No-one can argue that this year hasn’t been a good one for the secondary fine wine market but, as Liv-ex’s end of year report explains, there are some unresolved issues moving forward into 2018.
A growing market for investment wine
Among the good news is Burgundy’s increasing market share and price growth – a sure sign that confidence in the region remains strong and that the market as a whole will continue to broaden and diversify over the next year.
Total exposure on the Exchange – a measure of the total value of live bids and offers – also reached a record high of £45 million in October, indicating an uptrend in the market and signaling price stability.

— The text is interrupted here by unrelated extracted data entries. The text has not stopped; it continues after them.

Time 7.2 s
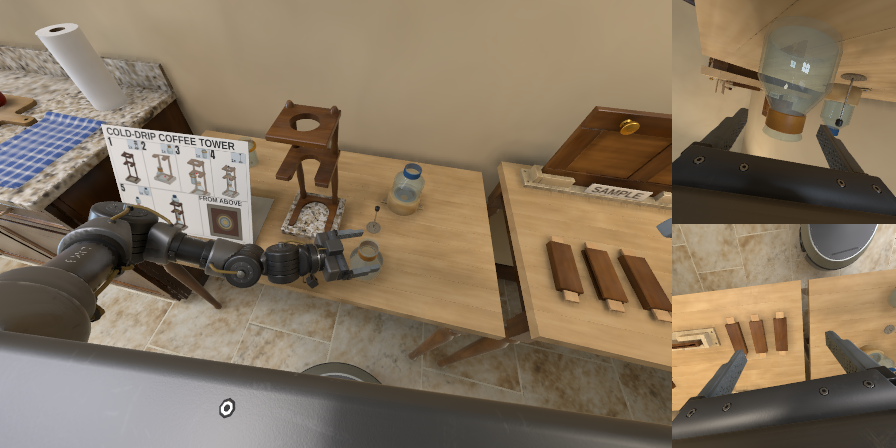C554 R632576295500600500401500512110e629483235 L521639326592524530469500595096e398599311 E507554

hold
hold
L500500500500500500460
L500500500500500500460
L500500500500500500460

Fine wine also came out on top in the newly published Knight Frank Luxury Investment Index 2017 – prices rose, on average, by a whopping 25% in the 12 months to the end of June this year, whereas no other luxury investment asset class saw double-digit growth.
So what are Liv-ex’s foibles about the coming year of business?
Fine wine criticism
Firstly, the future of wine criticism hangs in the balance.
For decades, the authority on wine – especially Bordeaux Futures – has been The Wine Advocate.
But with founder Robert Parker having retired to California to dabble in Napa Valley wines instead, ‘heir’ Jeb Dunnock going awol and new Bordeaux sensation Neal Martin off to Vinous in February, it poses the question: who will continue to influence the fine wine market most – the publication or the personality?
It is possible that, moving forward, market prices will be at the mercy of a greater number of voices – especially for Bordeaux.
The unravelling of this issue is going to be particularly interesting to observe in the case of the tricky 2017 vintage.
Currency volatility ahead
The second issue is the on-going volatility of the pound sterling where ‘Brexit’ negotiations are concerned. The falling pound has been a boon to the wine market since the referendum in 2016, but this has been on and off since the spring in response to a yo-yoing euro.
This level of volatility in the currency market will continue to influence demand from dollar and euro buyers and ultimately impact on price growth.
This will be less of a problem for those regions where demand shows no signs of slowing down, such as Burgundy, but more so in those areas undergoing a cut in market share, like Bordeaux.
Piedmont, an area undergoing rapid price discovery, will be another region to watch closely in the coming months.
Bordeaux wines in the balance
Last, but not least, much rests on the success of the En Primeur campaign for 2017 Bordeaux wines.
The campaign this year showed signs of stability with the excellent 2016 wines, but the lack of stock released by the estates posed the biggest problem.
In terms of the coming season, the picture forming is one of a much smaller vintage – less in the Médoc but drastically so in St Emilion and Pomerol – and of a patchier quality – very good in places and very poor in others.
All depends on whether the châteaux continue to withhold stock and what effect this will have on prices.
As Liv-ex warns – “An overpriced campaign with suppressed volumes could turn sentiment in a market that has made steady progress in 2017. On the other hand, a sensibly priced campaign that releases the wines in decent volumes at an attractive discount relative to the secondary market will boost confidence.”
In a constantly broadening and diversifying market, these three key issues could have a huge bearing on fine wine prices in 2018. These are certainly exciting times in the fine wine market, so stay tuned!
Until then, Merry Christmas and a Happy New Year from all of us at Capital Vintners.